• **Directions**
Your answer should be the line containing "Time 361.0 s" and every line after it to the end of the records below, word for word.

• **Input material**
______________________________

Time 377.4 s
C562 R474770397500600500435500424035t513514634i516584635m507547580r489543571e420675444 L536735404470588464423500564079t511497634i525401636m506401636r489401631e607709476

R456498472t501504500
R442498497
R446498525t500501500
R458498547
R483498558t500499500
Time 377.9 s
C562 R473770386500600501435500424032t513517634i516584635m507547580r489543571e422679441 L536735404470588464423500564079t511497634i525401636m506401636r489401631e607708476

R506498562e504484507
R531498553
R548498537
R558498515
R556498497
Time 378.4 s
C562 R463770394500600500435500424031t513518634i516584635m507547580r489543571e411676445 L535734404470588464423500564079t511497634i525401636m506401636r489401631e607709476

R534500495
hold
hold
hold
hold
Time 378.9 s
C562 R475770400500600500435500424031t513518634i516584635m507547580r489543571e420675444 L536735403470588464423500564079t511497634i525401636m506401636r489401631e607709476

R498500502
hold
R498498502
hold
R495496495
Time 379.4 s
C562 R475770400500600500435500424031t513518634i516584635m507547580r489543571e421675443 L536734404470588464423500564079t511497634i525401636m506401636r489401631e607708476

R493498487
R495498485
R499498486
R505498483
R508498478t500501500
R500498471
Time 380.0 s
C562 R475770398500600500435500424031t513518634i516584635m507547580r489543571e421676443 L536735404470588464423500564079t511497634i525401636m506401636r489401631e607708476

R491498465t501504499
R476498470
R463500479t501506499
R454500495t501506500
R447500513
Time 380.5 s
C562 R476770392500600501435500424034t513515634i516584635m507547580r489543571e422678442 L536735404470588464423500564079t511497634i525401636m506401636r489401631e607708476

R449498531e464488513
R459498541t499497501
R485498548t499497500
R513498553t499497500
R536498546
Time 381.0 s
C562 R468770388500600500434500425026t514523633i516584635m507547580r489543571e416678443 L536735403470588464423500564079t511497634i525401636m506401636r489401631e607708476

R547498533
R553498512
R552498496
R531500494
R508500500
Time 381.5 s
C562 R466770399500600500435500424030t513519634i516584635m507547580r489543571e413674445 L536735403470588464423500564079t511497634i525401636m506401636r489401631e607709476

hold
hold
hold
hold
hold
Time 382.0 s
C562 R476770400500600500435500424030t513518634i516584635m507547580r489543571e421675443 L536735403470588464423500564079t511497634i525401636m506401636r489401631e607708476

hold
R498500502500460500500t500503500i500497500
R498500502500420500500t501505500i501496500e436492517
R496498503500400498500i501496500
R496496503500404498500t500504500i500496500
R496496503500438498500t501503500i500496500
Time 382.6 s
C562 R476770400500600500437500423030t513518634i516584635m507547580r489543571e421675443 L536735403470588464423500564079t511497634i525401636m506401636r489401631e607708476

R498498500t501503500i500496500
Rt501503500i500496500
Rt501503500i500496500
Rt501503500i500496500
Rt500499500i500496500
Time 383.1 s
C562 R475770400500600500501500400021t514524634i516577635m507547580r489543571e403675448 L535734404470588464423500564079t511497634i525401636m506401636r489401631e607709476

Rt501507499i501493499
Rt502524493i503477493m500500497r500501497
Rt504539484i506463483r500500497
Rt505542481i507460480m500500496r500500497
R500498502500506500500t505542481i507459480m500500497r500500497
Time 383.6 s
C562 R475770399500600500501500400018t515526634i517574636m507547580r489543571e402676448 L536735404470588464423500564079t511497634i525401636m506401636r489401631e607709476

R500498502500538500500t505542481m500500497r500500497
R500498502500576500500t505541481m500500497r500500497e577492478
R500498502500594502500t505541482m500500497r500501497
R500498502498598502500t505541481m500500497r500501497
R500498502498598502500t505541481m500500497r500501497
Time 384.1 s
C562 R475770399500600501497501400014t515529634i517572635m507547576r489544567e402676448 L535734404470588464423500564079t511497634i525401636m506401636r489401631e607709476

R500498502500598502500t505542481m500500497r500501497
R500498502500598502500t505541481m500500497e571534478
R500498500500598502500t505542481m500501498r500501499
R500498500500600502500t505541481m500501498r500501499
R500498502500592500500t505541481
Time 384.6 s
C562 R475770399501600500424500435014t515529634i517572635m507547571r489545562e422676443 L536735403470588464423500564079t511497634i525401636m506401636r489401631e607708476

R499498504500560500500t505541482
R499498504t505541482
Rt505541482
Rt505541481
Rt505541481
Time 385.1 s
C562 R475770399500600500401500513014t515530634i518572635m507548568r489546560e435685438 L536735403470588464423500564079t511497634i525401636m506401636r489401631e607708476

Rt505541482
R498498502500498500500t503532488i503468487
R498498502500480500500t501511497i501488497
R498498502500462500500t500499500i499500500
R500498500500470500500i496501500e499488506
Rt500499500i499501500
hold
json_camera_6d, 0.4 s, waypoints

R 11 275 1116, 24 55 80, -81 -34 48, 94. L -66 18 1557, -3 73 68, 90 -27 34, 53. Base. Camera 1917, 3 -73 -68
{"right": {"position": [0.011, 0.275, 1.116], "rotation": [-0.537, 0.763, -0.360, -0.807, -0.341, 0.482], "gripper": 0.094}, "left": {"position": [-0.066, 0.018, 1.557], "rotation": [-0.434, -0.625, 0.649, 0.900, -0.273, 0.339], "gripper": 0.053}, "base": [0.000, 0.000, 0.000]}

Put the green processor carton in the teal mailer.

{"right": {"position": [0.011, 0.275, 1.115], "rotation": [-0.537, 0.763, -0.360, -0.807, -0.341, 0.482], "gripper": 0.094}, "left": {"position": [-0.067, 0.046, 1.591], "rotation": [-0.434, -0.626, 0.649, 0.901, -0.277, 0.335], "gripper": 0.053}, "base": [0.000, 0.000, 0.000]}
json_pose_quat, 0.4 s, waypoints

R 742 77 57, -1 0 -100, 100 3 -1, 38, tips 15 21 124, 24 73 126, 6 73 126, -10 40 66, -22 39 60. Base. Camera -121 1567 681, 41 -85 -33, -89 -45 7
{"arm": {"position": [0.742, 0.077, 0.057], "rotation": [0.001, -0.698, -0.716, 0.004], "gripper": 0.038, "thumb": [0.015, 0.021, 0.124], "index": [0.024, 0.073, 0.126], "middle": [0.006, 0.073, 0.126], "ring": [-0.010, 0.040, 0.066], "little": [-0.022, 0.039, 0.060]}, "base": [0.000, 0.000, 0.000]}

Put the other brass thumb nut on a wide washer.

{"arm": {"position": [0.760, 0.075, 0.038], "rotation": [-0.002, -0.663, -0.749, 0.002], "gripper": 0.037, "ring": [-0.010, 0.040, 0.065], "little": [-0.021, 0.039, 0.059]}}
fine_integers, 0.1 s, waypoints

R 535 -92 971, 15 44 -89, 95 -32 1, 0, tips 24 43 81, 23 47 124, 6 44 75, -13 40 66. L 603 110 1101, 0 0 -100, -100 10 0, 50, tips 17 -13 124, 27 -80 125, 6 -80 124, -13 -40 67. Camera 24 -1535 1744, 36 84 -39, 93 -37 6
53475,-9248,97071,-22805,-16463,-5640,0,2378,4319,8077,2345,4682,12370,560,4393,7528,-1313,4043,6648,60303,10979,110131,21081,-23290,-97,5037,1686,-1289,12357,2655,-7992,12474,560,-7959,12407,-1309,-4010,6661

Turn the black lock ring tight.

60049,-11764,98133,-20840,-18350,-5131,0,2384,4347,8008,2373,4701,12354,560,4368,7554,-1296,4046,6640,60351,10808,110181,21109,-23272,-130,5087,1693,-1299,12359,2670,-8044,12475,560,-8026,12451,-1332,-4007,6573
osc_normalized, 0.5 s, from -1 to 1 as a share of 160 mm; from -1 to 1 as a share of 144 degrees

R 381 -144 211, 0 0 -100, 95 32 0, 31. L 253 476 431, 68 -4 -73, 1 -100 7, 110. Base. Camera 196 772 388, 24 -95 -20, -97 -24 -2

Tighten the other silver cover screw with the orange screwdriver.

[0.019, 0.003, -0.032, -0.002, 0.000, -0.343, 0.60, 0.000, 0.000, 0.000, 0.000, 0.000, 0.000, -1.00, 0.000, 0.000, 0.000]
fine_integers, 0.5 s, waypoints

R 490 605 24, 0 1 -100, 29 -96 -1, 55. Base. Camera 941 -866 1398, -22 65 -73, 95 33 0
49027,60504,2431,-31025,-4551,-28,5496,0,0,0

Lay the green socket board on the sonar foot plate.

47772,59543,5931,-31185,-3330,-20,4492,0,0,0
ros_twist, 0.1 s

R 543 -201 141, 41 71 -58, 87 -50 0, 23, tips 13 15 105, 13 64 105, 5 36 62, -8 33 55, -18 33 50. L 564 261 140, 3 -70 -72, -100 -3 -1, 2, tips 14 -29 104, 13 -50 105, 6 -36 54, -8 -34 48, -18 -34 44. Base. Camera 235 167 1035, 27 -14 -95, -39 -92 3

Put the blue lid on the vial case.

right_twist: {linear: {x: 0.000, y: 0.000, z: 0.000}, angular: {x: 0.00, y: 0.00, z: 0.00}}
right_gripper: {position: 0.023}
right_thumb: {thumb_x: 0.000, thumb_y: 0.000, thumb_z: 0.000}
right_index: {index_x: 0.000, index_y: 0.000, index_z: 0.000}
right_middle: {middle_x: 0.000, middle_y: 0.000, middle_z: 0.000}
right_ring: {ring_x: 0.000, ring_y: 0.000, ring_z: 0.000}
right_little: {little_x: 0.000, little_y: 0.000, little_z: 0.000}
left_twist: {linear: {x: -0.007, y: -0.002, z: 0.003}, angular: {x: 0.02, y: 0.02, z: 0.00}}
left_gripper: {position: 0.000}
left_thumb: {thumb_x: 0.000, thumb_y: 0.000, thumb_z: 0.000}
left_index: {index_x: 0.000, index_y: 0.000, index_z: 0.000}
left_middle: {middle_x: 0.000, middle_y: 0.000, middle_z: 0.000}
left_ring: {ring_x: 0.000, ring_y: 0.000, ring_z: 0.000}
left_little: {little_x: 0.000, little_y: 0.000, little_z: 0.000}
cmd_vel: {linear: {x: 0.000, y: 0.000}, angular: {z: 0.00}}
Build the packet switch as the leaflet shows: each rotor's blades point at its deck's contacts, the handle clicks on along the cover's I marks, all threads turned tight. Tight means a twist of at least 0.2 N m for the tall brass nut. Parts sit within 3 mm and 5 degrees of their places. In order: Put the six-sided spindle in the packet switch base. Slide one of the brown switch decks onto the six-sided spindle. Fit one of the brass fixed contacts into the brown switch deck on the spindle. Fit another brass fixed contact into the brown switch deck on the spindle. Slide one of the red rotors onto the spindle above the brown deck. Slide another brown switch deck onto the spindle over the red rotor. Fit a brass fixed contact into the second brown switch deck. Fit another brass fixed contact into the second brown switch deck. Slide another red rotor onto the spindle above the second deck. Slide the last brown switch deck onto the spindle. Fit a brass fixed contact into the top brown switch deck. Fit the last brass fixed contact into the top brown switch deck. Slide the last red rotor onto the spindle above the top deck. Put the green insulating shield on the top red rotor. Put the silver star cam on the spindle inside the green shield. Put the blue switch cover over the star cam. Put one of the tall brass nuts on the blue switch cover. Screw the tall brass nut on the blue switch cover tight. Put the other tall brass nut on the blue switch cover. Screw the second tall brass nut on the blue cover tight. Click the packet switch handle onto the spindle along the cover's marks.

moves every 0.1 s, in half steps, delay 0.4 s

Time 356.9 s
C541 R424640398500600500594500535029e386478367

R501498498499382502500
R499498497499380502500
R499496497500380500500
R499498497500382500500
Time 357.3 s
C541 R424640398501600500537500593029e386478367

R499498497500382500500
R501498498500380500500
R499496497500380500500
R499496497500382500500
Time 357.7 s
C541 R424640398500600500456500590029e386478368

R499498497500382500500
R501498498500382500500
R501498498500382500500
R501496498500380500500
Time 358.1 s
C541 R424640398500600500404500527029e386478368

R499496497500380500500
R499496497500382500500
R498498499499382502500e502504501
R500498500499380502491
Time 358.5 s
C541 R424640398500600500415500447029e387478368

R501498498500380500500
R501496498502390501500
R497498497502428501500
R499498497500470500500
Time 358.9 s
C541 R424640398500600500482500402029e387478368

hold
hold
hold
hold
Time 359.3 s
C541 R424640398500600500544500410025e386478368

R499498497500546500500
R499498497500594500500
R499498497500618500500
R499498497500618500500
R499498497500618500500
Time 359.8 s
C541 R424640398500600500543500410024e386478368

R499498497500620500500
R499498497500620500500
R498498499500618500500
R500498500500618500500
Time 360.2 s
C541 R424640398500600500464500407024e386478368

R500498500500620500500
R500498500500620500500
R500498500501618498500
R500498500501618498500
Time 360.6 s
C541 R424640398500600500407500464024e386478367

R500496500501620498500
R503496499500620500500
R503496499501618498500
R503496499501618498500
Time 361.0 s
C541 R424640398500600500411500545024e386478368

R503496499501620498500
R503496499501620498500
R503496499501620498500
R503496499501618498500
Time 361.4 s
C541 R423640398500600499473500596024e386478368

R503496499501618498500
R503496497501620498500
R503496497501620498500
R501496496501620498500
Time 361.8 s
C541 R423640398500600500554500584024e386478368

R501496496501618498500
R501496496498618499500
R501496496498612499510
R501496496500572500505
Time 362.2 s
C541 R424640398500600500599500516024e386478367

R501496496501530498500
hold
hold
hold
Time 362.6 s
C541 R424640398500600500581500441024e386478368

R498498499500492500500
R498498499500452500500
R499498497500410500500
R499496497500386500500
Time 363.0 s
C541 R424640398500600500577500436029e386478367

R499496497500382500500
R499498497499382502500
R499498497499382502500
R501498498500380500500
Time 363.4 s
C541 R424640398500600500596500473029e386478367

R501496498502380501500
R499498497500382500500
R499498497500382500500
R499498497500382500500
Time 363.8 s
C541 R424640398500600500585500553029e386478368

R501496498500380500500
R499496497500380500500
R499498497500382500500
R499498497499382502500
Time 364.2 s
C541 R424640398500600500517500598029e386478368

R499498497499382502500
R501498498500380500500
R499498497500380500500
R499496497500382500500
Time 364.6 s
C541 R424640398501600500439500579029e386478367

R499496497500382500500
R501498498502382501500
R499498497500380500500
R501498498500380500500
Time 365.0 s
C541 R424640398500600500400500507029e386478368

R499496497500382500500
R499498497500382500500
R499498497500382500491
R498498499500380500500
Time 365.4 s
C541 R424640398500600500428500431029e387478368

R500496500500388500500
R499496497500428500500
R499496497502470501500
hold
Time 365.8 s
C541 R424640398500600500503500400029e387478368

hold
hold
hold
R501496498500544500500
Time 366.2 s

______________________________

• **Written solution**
Time 361.0 s
C541 R424640398500600500411500545024e386478368

R503496499501620498500
R503496499501620498500
R503496499501620498500
R503496499501618498500
Time 361.4 s
C541 R423640398500600499473500596024e386478368

R503496499501618498500
R503496497501620498500
R503496497501620498500
R501496496501620498500
Time 361.8 s
C541 R423640398500600500554500584024e386478368

R501496496501618498500
R501496496498618499500
R501496496498612499510
R501496496500572500505
Time 362.2 s
C541 R424640398500600500599500516024e386478367

R501496496501530498500
hold
hold
hold
Time 362.6 s
C541 R424640398500600500581500441024e386478368

R498498499500492500500
R498498499500452500500
R499498497500410500500
R499496497500386500500
Time 363.0 s
C541 R424640398500600500577500436029e386478367

R499496497500382500500
R499498497499382502500
R499498497499382502500
R501498498500380500500
Time 363.4 s
C541 R424640398500600500596500473029e386478367

R501496498502380501500
R499498497500382500500
R499498497500382500500
R499498497500382500500
Time 363.8 s
C541 R424640398500600500585500553029e386478368

R501496498500380500500
R499496497500380500500
R499498497500382500500
R499498497499382502500
Time 364.2 s
C541 R424640398500600500517500598029e386478368

R499498497499382502500
R501498498500380500500
R499498497500380500500
R499496497500382500500
Time 364.6 s
C541 R424640398501600500439500579029e386478367

R499496497500382500500
R501498498502382501500
R499498497500380500500
R501498498500380500500
Time 365.0 s
C541 R424640398500600500400500507029e386478368

R499496497500382500500
R499498497500382500500
R499498497500382500491
R498498499500380500500
Time 365.4 s
C541 R424640398500600500428500431029e387478368

R500496500500388500500
R499496497500428500500
R499496497502470501500
hold
Time 365.8 s
C541 R424640398500600500503500400029e387478368

hold
hold
hold
R501496498500544500500
Time 366.2 s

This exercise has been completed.